Slide 6 is a subsurface topographic map that shows the Permian Basin. And you can see on the east side is the Midland Basin. On the Westside, where our acreage lies, is the Delaware Basin. What's important about this map is that what we're targeting is basin-centered hydrocarbon source rock, mainly the Bone Spring and Wolfcamp shales. And you want to be in the bottom of the basin for these source rocks. And you can see the Eagle acreage is right in the bottom of the Delaware Basin, which we feel is the best place to find the best source rocks to target. The depths of the Wolfbone, the Wolfcamp and the Bone Spring shales run from 10,000 to 11,500 feet.

Slide 7 is a cross-section from the Midland Basin on the right across to the Delaware Basin on the left. We are targeting the -- what's everybody is calling the Wolfbone section, which is the Bone Spring and the Wolfcamp shales. You can see that on the left side. And as you come across to the east side in the Midland Basin, it's very similar relative to the Wolfberry play, which is very active over on the east side. It's an emerging resource play in the Delaware Basin. Like I said, it's equivalent to the Wolfberry, except that it's deeper. It has higher pressure, which gives us more reservoir energy to push oil out of these very tight source rocks.

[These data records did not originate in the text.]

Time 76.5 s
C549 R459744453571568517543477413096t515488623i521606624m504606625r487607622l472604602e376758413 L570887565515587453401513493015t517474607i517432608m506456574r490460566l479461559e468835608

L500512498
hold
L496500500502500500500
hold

Slide 8 just shows the location of the Eagle acreage in blue. You can see it's in Reeves County. There's 68,000 gross acres, as Jay said. There's about 44,000 net acres in the acquisition. There are over -- based on 40-acre spacing in the Wolfbone, there over 900 vertical locations. Total resource potential based on our tight curve is about 178,000 MBOE or 178 million barrels equivalent. And in addition to that, that's strictly the vertical potential that we've determined where there's also horizontal potential in multiple objectives.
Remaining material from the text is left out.